Paula blickte sich in der teuren, weißen Designerküche um. Alles war aufgeräumt, bis auf eine Vase mit verblühten Osterglocken und ein grünes Glasgefäß mit Teebeuteln. Buckow hatte die Espressomaschine in Gang gesetzt. Daneben stand ein silbernes Tablett mit Zuckerdose, Milchkännchen, drei kleinen Tassen und hohen Wassergläsern. Er füllte den heißen Espresso in die Tassen und servierte sie auf dem Glastisch vor dem Kamin im Wohnzimmer. Paula folgte ihm.
»Wer könnte ein Interesse daran gehabt haben, Ihre Frau zu töten? «, fragte sie.
»Niemand. Jedenfalls fällt mir niemand ein.«
»Hatte Ihre Frau Feinde?«
Er lachte kurz. »Wir führen eine der renommiertesten Filmproduktionen in Deutschland. Unser Jahresumsatz beläuft sich auf mindestens fünfzehn Millionen Euro. Wo Geld im Spiel ist, gibt es Neid. Und wo Neider sind, lauern auch Feinde.«
Feinde, ja, aber keine Mörder, dachte Paula.
»Filme machen ist wie Krieg, verstehen Sie.« Starr schaute er geradeaus.

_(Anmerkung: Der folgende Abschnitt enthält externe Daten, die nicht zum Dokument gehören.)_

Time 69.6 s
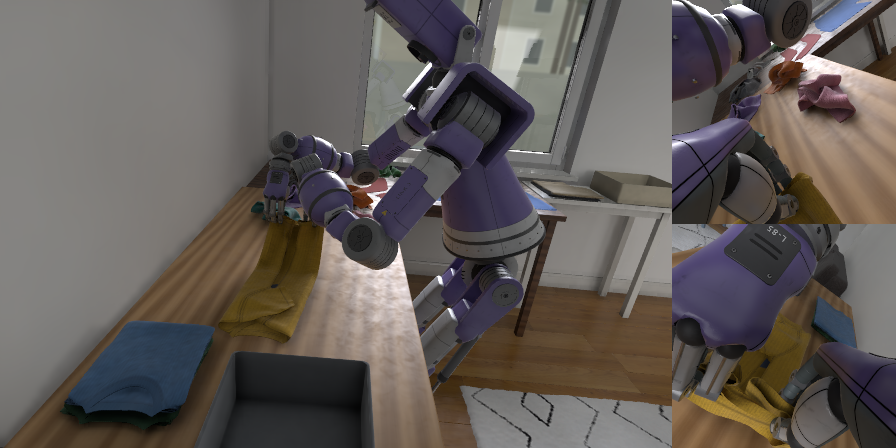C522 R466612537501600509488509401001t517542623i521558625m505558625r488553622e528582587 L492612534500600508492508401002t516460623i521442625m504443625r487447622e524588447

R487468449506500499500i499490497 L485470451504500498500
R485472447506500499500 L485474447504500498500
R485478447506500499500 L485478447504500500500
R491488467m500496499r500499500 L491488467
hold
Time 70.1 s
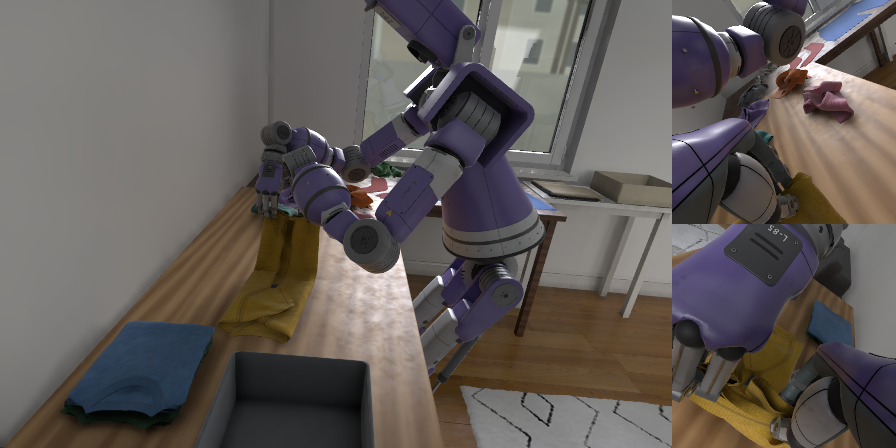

»Wer ist der Begünstigte der Lebensversicherung Ihrer Frau?«
»Ihre Eltern? Ich? Keine Ahnung.«
»Wieso wissen Sie das nicht?«
»Weil ich Lea nicht wegen ihres Geldes oder ihrer Lebensversicherung geheiratet habe. Ich habe sie geheiratet, weil ich sie liebe. « Seine Stimme brach.
Paula und Tommi warteten einen Moment lang.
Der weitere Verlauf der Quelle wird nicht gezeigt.